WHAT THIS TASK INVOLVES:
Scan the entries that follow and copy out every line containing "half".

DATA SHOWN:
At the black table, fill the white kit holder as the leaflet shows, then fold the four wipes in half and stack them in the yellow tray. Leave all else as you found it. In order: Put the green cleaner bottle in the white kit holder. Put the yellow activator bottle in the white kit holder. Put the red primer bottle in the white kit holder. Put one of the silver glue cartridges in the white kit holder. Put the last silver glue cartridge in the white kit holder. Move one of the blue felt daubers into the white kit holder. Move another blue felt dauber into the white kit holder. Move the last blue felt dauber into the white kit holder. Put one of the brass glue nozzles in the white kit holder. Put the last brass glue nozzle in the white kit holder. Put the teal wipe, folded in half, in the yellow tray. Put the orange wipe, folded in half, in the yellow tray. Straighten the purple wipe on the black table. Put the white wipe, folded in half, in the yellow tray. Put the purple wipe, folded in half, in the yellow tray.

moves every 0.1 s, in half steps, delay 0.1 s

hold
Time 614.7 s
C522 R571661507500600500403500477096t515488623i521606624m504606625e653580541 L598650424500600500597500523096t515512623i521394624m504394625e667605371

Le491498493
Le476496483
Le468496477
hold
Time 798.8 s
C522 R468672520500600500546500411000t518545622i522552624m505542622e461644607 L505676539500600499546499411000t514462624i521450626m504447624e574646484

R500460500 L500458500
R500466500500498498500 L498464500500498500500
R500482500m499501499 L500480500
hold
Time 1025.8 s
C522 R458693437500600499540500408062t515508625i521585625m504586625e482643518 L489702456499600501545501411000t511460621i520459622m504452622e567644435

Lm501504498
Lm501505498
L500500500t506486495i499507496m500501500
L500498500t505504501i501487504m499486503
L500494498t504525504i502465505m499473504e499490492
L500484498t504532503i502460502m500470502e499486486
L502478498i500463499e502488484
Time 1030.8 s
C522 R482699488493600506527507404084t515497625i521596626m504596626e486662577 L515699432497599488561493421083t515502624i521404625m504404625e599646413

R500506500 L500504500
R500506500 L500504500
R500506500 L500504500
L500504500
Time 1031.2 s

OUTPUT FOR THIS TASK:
At the black table, fill the white kit holder as the leaflet shows, then fold the four wipes in half and stack them in the yellow tray. Leave all else as you found it. In order: Put the green cleaner bottle in the white kit holder. Put the yellow activator bottle in the white kit holder. Put the red primer bottle in the white kit holder. Put one of the silver glue cartridges in the white kit holder. Put the last silver glue cartridge in the white kit holder. Move one of the blue felt daubers into the white kit holder. Move another blue felt dauber into the white kit holder. Move the last blue felt dauber into the white kit holder. Put one of the brass glue nozzles in the white kit holder. Put the last brass glue nozzle in the white kit holder. Put the teal wipe, folded in half, in the yellow tray. Put the orange wipe, folded in half, in the yellow tray. Straighten the purple wipe on the black table. Put the white wipe, folded in half, in the yellow tray. Put the purple wipe, folded in half, in the yellow tray.
moves every 0.1 s, in half steps, delay 0.1 s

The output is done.